79.2k views
0 votes
The marginal product of labor is how much an additional unit of labor affect:

a. profitability.
b. output.
c. dollar revenue.
d. unit costs.

1 Answer

7 votes

Final answer:

The correct answer is option b. The marginal product of labor affects output, as it measures the additional output produced by the introduction of one more unit of labor. Consequently, for a student's question, the correct answer is b. output. This concept helps firms in perfectly competitive markets decide on the profit-maximizing level of employment.

Step-by-step explanation:

The marginal product of labor refers to the additional output a firm produces by adding one more unit of labor to its production process, assuming all workers are homogeneous with similar backgrounds, skills, and levels of effort.

In the context of a perfectly competitive labor market, this concept is crucial for understanding how firms make employment decisions. When a firm operates in a market where labor and output markets are perfectly competitive, the value of the marginal product is calculated by multiplying the marginal product of labor (MPL) by the firm's output price.

The answer to the student's question is b. output.
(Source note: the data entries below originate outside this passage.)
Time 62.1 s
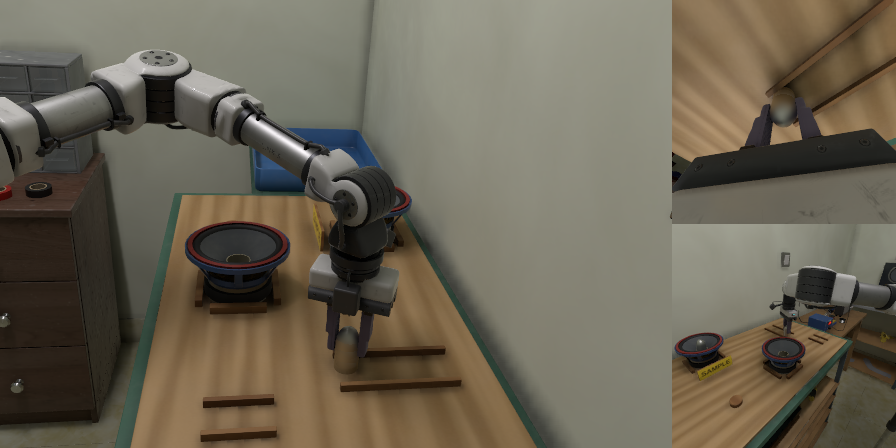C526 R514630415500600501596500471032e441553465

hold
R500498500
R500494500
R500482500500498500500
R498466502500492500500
This is because the marginal product of labor directly affects the amount of goods or services produced by the additional labor—that is, the output of the firm. The impact on profitability, dollar revenue, and unit costs are secondary effects that stem from changes in output.

For example, if the going market wage is $12 and the firm's marginal revenue product (MRP) equals the market wage at a certain level of labor, the firm will hire workers up to that level, achieving profit maximization. Therefore, understanding the value of the marginal product at each level of labor helps firms determine the optimal number of employees for maximizing profits within a competitive labor market.